Não coincidente, mas no mesmo contexto, que histórias já foram contadas e quantas haverá por contar da actuação dos fascistas portugueses, espanhóis e italianos, bem como do genocídio de tantos milhões de cidadãos na Rússia Soviética? Tudo isto nos envergonha porque o Homem - portanto, nós - somos assim, capazes das maiores «barbaridades». Não são os outros, não são os alemães. Somos todos assim.

A semente que somos tem uma vertente de malignidade que é temível quando encontra terreno fértil. Nós, portugueses, por exemplo, que pedras poderemos atirar aos alemães? Só por ter sido «anteontem», há 75 anos? Bem podemos «limpar as mãos à parede», com as históricas «barbaridades» que concretizámos, em todas as latitudes, durante séculos, nada nos consolando o facto de «os outros» terem feito o mesmo...

Os alemães, as novas gerações de alemães - e não se confunda povo alemão com o actual governo alemão, como não pode confundir-se povo português com o actual governo português, apesar de, em ambos os respectivos países, vigorarem Estados Democráticos de Direito - os alemães, escrevia eu, estão num complicado processo de exorcismo dos fantasmas do nazismo. E ainda estarão a lamber as feridas durante muito tempo.

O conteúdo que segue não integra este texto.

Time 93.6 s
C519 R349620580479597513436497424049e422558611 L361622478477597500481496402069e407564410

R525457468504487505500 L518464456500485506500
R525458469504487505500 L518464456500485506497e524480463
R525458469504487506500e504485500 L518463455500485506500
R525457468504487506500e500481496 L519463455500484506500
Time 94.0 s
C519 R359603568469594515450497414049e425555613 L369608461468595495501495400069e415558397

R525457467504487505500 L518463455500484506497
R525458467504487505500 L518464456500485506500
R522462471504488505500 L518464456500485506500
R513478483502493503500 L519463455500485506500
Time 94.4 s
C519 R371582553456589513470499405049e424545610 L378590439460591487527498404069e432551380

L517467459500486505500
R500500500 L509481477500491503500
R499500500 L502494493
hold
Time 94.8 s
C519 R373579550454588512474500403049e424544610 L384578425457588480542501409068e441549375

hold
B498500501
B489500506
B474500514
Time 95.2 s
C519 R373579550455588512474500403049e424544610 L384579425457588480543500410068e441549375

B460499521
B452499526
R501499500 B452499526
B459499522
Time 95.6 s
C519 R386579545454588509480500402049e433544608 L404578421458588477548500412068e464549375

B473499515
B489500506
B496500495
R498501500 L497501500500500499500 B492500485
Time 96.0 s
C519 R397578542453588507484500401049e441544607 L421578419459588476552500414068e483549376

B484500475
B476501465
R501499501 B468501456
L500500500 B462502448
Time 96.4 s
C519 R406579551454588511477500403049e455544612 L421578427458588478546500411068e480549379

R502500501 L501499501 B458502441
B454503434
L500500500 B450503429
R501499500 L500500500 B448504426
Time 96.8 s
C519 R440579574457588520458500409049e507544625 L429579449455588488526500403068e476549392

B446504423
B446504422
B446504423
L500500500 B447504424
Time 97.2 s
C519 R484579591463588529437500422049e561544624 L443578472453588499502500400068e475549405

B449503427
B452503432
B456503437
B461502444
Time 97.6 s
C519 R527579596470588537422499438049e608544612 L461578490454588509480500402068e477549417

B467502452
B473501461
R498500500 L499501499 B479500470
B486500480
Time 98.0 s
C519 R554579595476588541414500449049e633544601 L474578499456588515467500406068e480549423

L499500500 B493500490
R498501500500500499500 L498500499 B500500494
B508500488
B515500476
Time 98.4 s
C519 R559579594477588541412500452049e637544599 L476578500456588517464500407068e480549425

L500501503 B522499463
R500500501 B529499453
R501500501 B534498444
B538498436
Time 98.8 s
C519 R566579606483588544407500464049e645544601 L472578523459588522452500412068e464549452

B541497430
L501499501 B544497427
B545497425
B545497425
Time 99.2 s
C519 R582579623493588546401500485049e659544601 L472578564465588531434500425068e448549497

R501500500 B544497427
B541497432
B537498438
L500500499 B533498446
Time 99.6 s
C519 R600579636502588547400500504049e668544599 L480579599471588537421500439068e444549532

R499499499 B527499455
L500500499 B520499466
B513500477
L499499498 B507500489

É ver a Arte que produzem, o Teatro, a Ópera, a Literatura, testemunhando como assim está a acontecer.

O mínimo que podemos, nós que temos dificuldade de fazer o mesmo em relação a outras cenas que nos envergonham, é ir acompanhando, sem precipitados juízos de valor, respeitando o processo. Tentar ser civilizado, embora tenha um preço altíssimo, está ao alcance de todos. Pelo menos, tentemos.